Vulnerability Management
When I joined Cast AI, there was already a vulnerability management product in place. It looked fine on the surface — detailed insights, plenty of data. But something felt off. Security workflows rarely belong to a single role. Developers build the applications, DevOps teams manage infrastructure, and security teams monitor risk and coordinate remediation. Yet the product was designed broadly for everyone — which in practice meant it wasn't really working for anyone.
Introducing Personas
To bring some clarity, I organised a persona and user journey workshop with the team. Rather than starting from scratch, I dusted off personas previously used in other security products and refreshed them to fit Cast AI's context. The team had already spoken with a lot of users, so they could bring real stories and observations to the table.
The goal wasn't to produce documentation — it was to get everyone aligned. Once we had shared personas, the team started speaking the same language about users. That alone changed how we talked about the product.
Understanding Collaboration
Once we had the personas in place, the next question was a natural one: how do these people actually work together when something goes wrong? A vulnerability doesn't get fixed by one person sitting alone, security incidents require coordination between multiple teams. SecOps spots the risk, developers assess the impact on the application, platform engineers look at the infrastructure side. So we mapped that full journey, from the moment a vulnerability is discovered all the way through to resolution. Seeing it laid out made it obvious where the experience was breaking down.

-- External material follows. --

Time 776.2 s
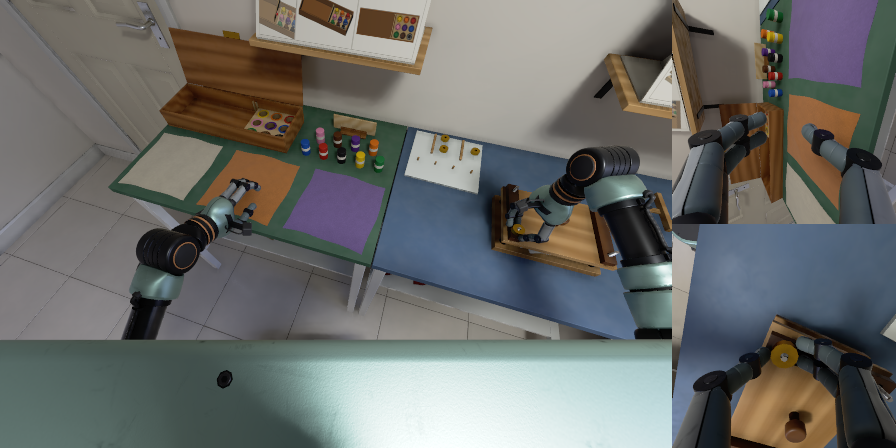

Exploring the Product Vision
With the personas and journeys as our foundation, we started thinking bigger — what should this product look like in the long run? We took the features on the roadmap and tried to illustrate how they could come together into a coherent vision. Using rough thumbnail sketches of pages, we explored the overall structure, figured out the right entry points for each persona, and mapped how different roles would navigate the product depending on their goals. Small, scrappy, fast — just enough to get everyone looking at the same picture before committing to anything.
validation
To validate our assumptions, I ran a series of usability sessions focused on the existing vulnerability funnel. Participants interacted with the product while approaching tasks from their own role's perspective. This helped us understand how different users interpreted vulnerability data and what they needed to move forward. The sessions revealed both usability issues and deeper workflow gaps — and along the way, uncovered user needs we hadn't previously considered.

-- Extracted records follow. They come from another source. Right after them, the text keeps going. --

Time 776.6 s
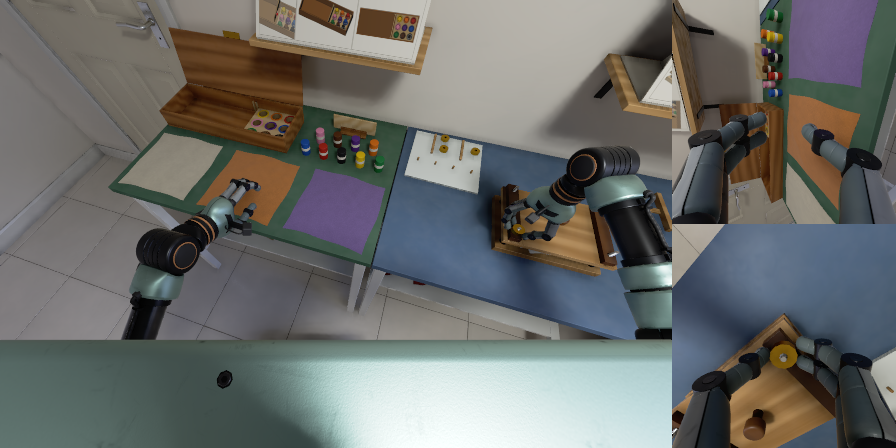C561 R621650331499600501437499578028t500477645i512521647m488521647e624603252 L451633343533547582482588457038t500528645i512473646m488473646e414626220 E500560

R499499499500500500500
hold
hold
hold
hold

Redesigning the Experience
Using these insights, we redesigned the vulnerability management flow to support a more structured investigation process. The new experience gave SecOps users the context they needed to understand and evaluate vulnerabilities on their own first — before looping in engineering teams. From there, they could kick off investigations and collaborate with developers and platform engineers to figure out the best path forward.
Outcome
The redesigned experience created a clearer path from vulnerability discovery to resolution. SecOps users could now investigate vulnerabilities with confidence, while developers and platform engineers were brought in at the right moments — not too early, not too late. Most importantly, the product finally reflected how security work actually happens: through collaboration across teams.